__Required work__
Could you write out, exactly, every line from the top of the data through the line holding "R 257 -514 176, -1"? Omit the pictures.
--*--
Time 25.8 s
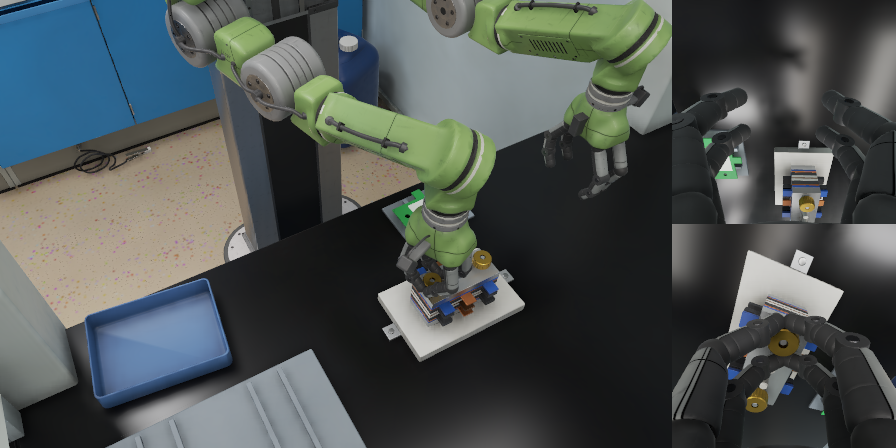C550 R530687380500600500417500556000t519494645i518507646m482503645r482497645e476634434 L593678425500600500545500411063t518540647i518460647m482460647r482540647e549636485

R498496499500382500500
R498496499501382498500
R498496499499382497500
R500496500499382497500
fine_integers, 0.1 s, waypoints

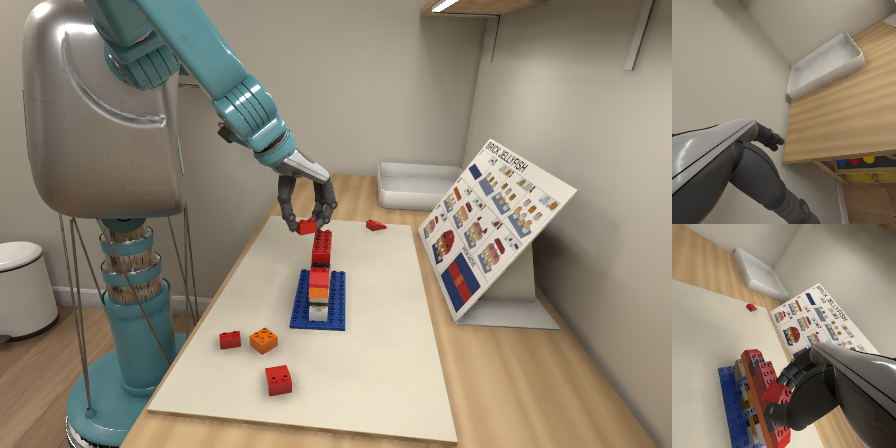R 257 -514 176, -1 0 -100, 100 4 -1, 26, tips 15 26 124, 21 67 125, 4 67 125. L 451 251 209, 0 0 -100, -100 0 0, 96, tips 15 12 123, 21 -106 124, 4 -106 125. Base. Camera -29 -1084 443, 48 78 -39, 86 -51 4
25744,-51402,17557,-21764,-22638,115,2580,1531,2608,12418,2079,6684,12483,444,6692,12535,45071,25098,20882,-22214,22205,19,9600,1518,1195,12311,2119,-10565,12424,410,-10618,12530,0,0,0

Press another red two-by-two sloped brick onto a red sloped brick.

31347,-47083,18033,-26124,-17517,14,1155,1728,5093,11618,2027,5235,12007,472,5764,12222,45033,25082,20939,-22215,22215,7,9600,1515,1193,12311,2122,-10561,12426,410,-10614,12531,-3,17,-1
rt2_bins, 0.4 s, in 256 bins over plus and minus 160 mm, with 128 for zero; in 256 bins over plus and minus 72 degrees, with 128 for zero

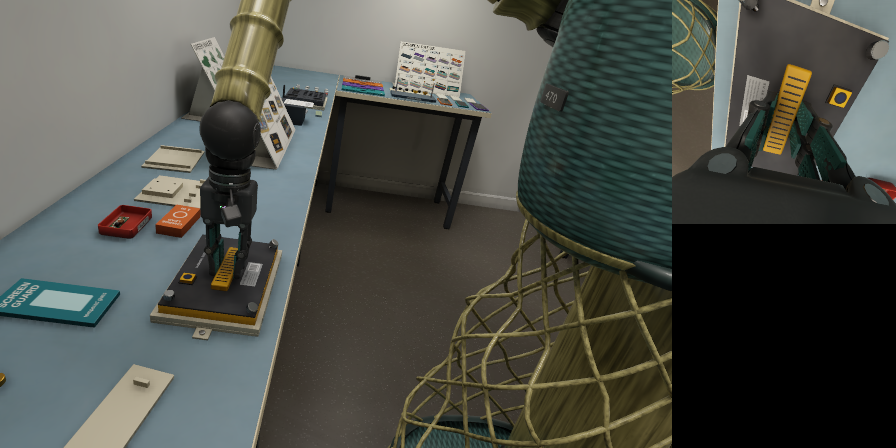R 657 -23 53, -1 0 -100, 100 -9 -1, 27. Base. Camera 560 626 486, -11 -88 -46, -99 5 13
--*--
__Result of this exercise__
Time 25.8 s
C550 R530687380500600500417500556000t519494645i518507646m482503645r482497645e476634434 L593678425500600500545500411063t518540647i518460647m482460647r482540647e549636485

R498496499500382500500
R498496499501382498500
R498496499499382497500
R500496500499382497500
fine_integers, 0.1 s, waypoints

R 257 -514 176, -1 0 -100, 100 4 -1, 26, tips 15 26 124, 21 67 125, 4 67 125. L 451 251 209, 0 0 -100, -100 0 0, 96, tips 15 12 123, 21 -106 124, 4 -106 125. Base. Camera -29 -1084 443, 48 78 -39, 86 -51 4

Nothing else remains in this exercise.